Hooked on changing lives

When I first met Ryan, he was entrenched in the mystical world of coding for a secret project. This secret project would supposedly change the world of media streaming. His team of software engineers worked diligently with no salary and no guarantees, only the promise of a significant payout when the project succeeded. I didn’t understand it all.

As I got to know Ryan, I realized that this was how his world turned. His world was full of risk…people who trusted him and his ideas…2-page business models…little startup capital and lots of hard work…a high tolerance for chaos…resilience, tenacity, and adaptability. Ryan was full of true GRIT, risk-taking, and entrepreneurial spirit.

Ryan was the kind of person described by George Bernard Shaw, “…people who get up and look for circumstances they want, and if they can’t find them, make them.” In the words of Kathleen Allen, “…most business ideas stem from a problem or opportunity that the entrepreneur sees in his or her immediate environment.”1

The heartbeat of social entrepreneurship

I lost track of Ryan for a few years but we reconnected a few months ago. We met for coffee and caught up. In those years, Ryan has failed and succeeded. His sectors have included risk management, software development, outdoor guiding, and medical service records. But most significantly, Ryan has made a huge shift in his entrepreneurial focus since the last time we talked.

Ryan is used to solving problems, but he has found a new motivation for doing so. In his words, “I can do all this to benefit myself; I can do it to benefit a big corporation or the government, but I have learned that the most satisfying endeavor is where I do it for the poor, disenfranchised and those victimized by injustice.” I can’t think of a better explanation of the heartbeat of social entrepreneurship.

Developing a social enterprise

When he came to this realization, he decided to build a new enterprise in a field he was familiar with – fly fishing. He researched where the thousands of hand-tied flies originated and discovered the dark world of fly-tiers in third world countries. Outfitters stock hundreds of premium flies believed to attract trophy fish for their fly fishermen clients. Such flies are tied by hand in sweat shops in places in Africa, SE Asia and elsewhere.

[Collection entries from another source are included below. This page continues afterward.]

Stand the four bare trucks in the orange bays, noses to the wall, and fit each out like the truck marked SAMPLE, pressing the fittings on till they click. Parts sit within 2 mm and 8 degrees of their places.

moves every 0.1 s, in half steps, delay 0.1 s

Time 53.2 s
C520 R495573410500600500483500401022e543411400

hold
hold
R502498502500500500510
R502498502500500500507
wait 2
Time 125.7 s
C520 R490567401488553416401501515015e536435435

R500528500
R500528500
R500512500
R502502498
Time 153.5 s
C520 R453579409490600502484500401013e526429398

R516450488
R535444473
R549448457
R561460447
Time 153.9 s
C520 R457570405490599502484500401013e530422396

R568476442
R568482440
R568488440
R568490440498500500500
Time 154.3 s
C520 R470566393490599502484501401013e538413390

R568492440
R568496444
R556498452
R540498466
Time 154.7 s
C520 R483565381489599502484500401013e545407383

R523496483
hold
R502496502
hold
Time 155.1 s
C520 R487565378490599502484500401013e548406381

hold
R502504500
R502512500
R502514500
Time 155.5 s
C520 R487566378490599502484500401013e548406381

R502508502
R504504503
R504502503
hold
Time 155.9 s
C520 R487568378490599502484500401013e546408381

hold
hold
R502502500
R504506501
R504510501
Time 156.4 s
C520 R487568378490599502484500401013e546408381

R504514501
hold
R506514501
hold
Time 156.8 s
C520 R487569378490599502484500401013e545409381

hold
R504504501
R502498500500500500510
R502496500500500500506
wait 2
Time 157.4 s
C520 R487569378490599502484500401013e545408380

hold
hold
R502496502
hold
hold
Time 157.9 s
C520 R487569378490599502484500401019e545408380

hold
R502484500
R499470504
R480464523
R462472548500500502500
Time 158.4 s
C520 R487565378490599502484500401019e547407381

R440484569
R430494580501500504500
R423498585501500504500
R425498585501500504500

Ryan found that roughly 95% of the fly tiers are women. Most of these women also work in the brothels at night just to be able to feed their children. Ryan was shocked to discover how little they were paid and to witness firsthand the slum conditions in which they lived. He decided he must do something about and embarked on a new kind of entrepreneurship – social entrepreneurship.

Ryan developed a viable business model. He determined that the $3.50 average cost of a good fly is a small investment for a fly fisherman’s well-earned vacation. The cost at the source is just pennies. Selling to the 4800+ registered fly-fishing outfitters proved to be the best and most scalable market. He tested the market with hundreds of styles of fish flies. He researched the cultural nuances of each country and the intricacies of the supply chain. He crunched the numbers on profit margins. His goal was to increase the fly-tiers wage as much as ten times so that they can live on a fair wage.

Changing lives with flies

Currently, Ryan has 20 employees in Kenya. The model has worked thus far to spare these women from the brothels, give them a decent wage, and preserve their dignity. His morphing process as a social entrepreneur is nearly complete. He has combined his strength, passion, economic engine and transformation impact into one powerful enterprise.

This year Ryan, his wife, and three daughters lived in Nepal for 3 months to kick off the project in that country. They were learning the culture, teaching quality control, and organizing a staff of fish tiers in a desperately poor country. They are doing it all to see lives transformed economically, socially, and spiritually. And they have real stories of real lives being changed by their business.

Each box of flies that Ryan’s company sells carries this description on the back of the box:

We work with disadvantaged populations to help them achieve their dream of an economically stable life. Each box of our ethically-sourced flies helps bring dignity and a decent wage to vulnerable men and women. Some of our fly tiers are at risk youth that have grown up in orphanages and lack any formal education. Others are widows who have children and women who have been trafficked. The bottom line is this: Our flies change lives.

You can see Ryan in action and hear more about the heart behind Fair Flies by watching this brief video (Fair Flies) or by visiting the Fair Flies website (fairflies.com). Getting hooked on helping people through business is what social entrepreneurship and Business As Mission is all about!

1 Allen, Kathleen. Launching New Ventures. Houghton Mifflin, New York, 2009. p. 54.